Side-by-side blind observation, where one spiked and one non-spiked samples were prepared and the observer is not informed of which sample is spiked, was performed for all the spiking experiments shown in Table 3. The observer did not find a false cancer cell from non-spiked samples, and all the cancer cells were counted from the spiked samples..

We also performed screening experiments with different numbers of COLO205 cells spiked in the samples ranging from ~10 to ~1500 in 2.5 mL blood samples. CellSave tubes were used, 7.5 µL Ferrofluid suspension is added per 1 mL blood, the flow rate is 10 mL/hour. The result is shown in Table 4. Comparable results were obtained for cases with both the smaller (~10) and larger numbers (>1000) of cells.

Table 4.

Capture rates for different numbers of spiked cells.
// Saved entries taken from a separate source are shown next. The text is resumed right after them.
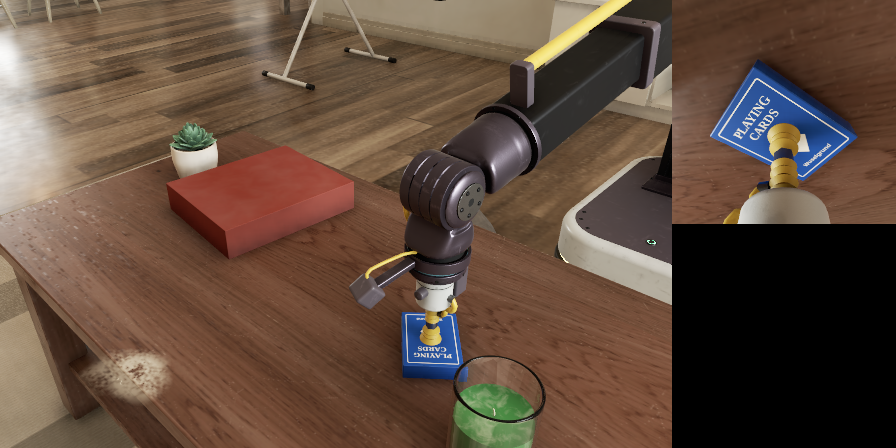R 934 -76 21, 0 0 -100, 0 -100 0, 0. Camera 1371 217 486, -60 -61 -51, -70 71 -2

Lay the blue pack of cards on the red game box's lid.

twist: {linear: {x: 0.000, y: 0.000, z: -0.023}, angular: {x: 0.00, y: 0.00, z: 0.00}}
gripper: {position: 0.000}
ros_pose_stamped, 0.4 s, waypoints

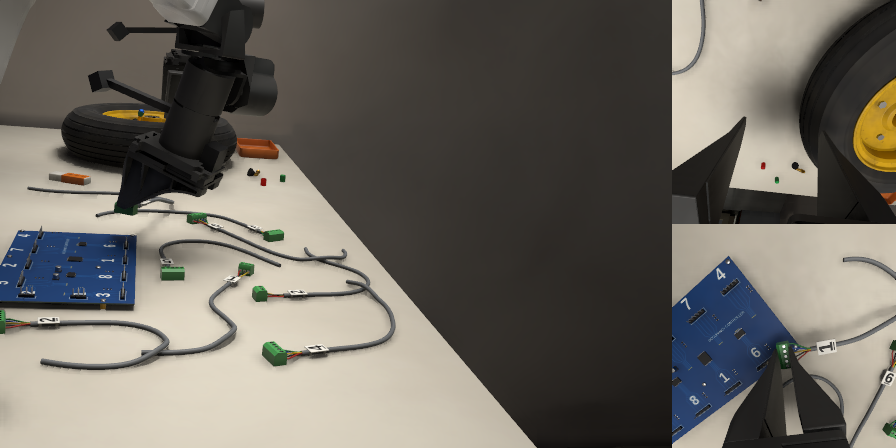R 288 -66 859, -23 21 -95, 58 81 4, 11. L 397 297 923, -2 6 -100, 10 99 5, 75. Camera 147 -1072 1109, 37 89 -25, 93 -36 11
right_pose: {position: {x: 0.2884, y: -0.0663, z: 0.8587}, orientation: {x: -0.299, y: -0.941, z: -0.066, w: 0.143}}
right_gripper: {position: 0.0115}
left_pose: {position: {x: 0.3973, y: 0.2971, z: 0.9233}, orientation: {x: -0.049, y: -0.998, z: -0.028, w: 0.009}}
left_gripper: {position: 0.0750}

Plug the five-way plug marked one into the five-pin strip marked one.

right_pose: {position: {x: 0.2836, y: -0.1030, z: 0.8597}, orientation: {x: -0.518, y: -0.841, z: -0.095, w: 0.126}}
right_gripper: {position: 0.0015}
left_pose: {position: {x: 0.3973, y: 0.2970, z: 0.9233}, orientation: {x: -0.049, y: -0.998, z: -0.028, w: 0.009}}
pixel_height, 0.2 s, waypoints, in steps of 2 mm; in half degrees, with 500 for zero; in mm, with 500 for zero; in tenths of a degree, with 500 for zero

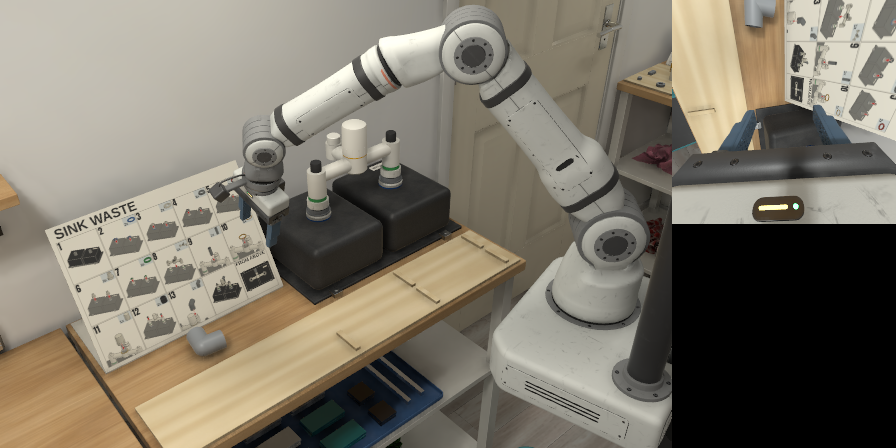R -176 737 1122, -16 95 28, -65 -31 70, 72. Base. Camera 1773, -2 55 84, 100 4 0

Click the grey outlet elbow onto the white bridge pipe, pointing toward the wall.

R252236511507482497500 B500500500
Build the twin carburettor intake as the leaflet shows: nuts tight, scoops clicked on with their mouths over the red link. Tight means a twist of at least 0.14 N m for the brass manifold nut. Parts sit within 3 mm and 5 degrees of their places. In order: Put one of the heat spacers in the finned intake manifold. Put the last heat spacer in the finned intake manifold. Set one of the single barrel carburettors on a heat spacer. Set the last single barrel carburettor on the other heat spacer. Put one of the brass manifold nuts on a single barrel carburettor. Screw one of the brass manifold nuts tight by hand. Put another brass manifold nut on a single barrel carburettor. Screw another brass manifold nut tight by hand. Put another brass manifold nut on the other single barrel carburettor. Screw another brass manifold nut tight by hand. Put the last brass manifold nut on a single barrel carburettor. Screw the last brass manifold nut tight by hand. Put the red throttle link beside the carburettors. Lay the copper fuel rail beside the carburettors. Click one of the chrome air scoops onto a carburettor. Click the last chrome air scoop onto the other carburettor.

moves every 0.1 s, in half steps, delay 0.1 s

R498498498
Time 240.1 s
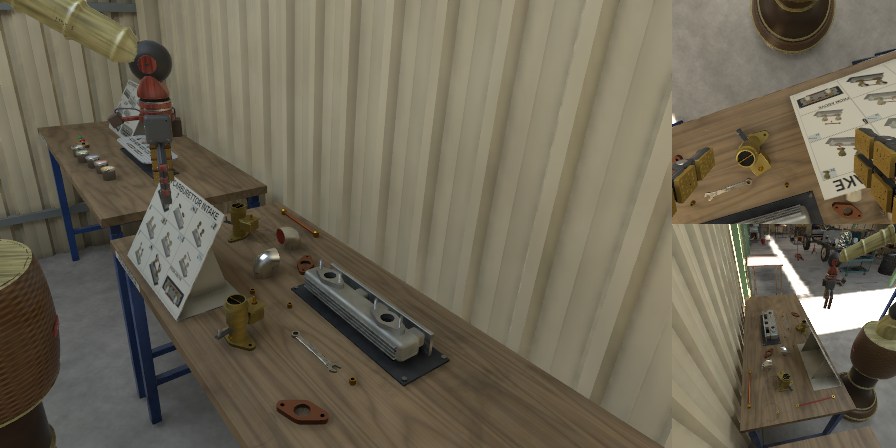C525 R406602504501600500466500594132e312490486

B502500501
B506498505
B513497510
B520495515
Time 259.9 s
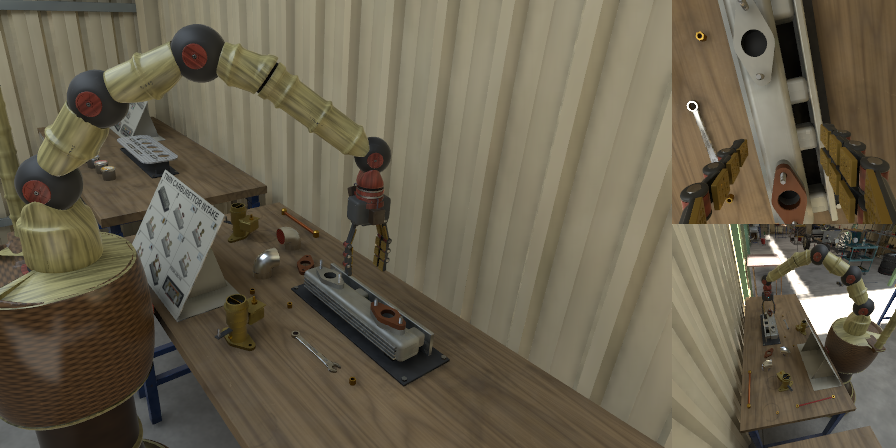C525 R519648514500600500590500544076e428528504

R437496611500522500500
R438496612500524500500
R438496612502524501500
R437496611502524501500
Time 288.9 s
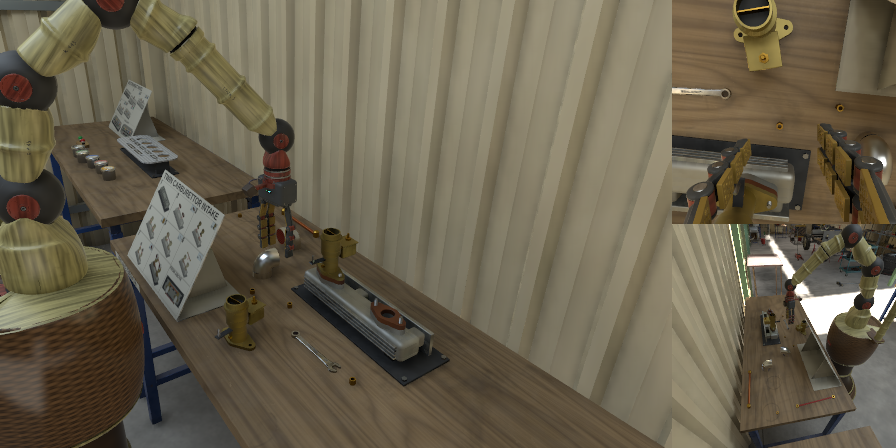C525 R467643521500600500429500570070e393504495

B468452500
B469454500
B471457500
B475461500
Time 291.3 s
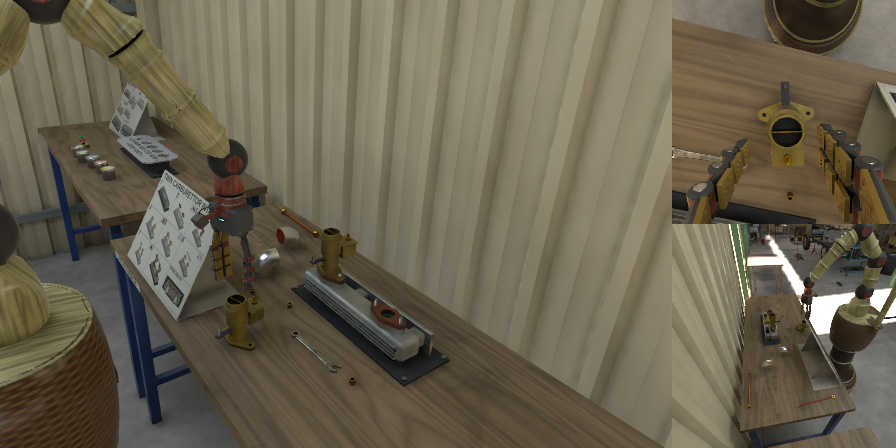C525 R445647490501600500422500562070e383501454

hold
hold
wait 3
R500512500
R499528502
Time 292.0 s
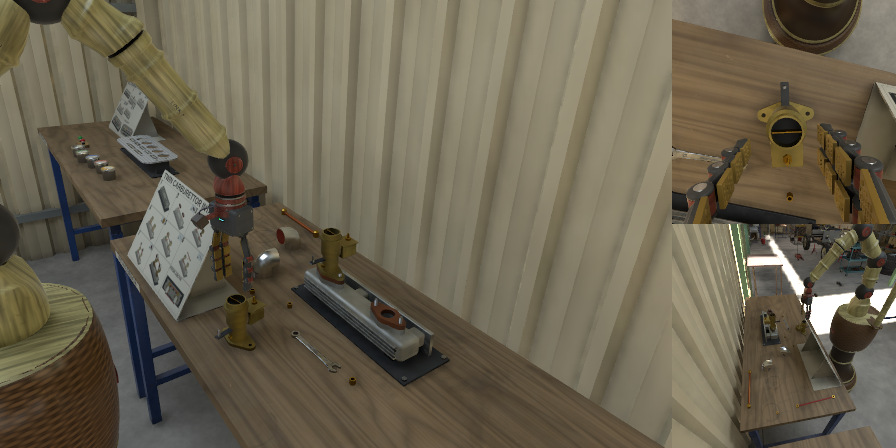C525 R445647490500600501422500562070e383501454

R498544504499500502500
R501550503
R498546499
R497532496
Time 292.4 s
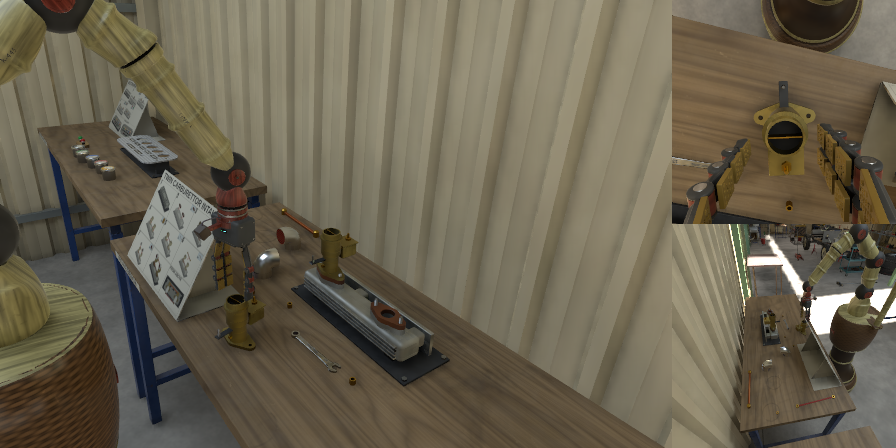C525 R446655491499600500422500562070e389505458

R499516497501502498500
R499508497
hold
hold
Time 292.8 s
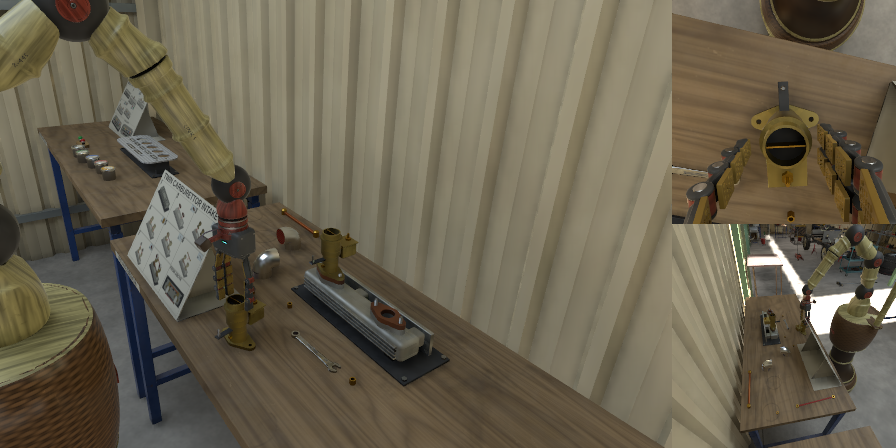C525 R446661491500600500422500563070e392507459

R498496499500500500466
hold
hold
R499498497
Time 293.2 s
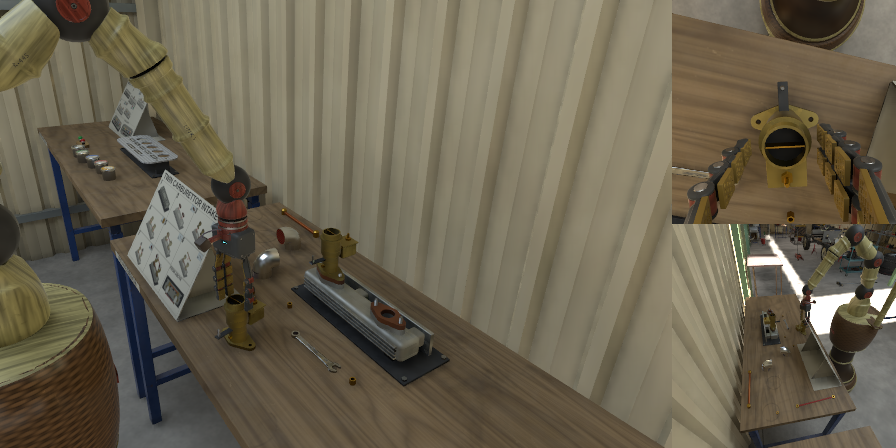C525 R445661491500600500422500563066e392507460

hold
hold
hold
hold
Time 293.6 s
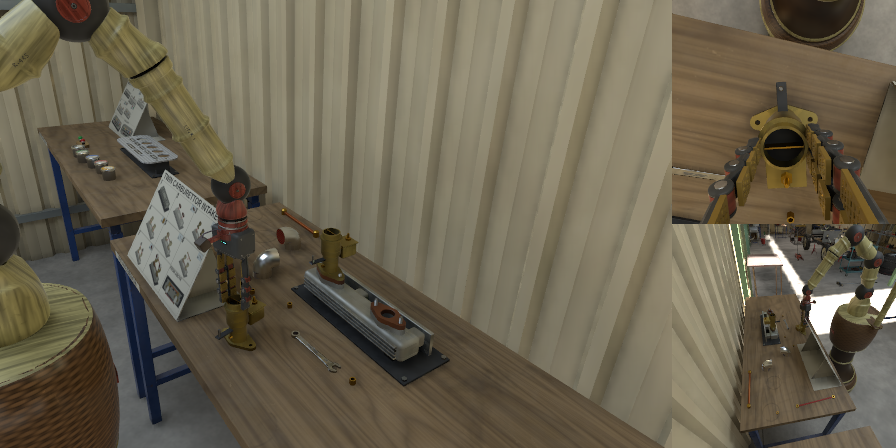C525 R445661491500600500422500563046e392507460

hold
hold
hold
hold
Ctrl1	14	52	81	164	968	1477
Ctrl2	12	45	84	150	893	1496
Ctrl average	13.0	48.5	82.5	157.0	930.5	1486.5
Cells found	7	37	58	160	625	1129
Capture rate	54%	76%	70%	102%	62%	76%

In order to assess the number of cancer cells that are non-selectively trapped in the device, a blood sample of 2.5 mL was spiked with approximately 100,000 cells and screened normally but without the permanent magnets. No cancer cell was captured by the experiment, which proves the high selectivity of our device.

Conclusion

We have developed a microchip-based CTC capture system, which utilizes immunomagnetic nanoparticles to selectively label tumor cells spiked into blood samples. A strong magnetic field gradient is created in the microfluidic channel, resulting in a high capture rate with a fast flow rate of 10 mL/hour. The amount of nanoparticle suspension added was also reduced to 25% of the amount used in the commercially available CellSearch system. Rare cancer cells (from ~1000 cells down to ~5 cells per mL) with a very low tumor cell to blood cell ratio (about 1:10⁹, including red blood cells) were successfully detected. With the optimal conditions, average capture rates of 90% and 86% were demonstrated for samples with COLO205 and SKBR3 cells, respectively. Numerical analysis of the immunofluorescence observation compares favorably with the subjective cell identification process made by the trained observer. Such microchip-based CTC detection in patient blood enables new diagnostic tools to record s atus of disease activity as well as clonal evolution of molecular changes for early cancer detection.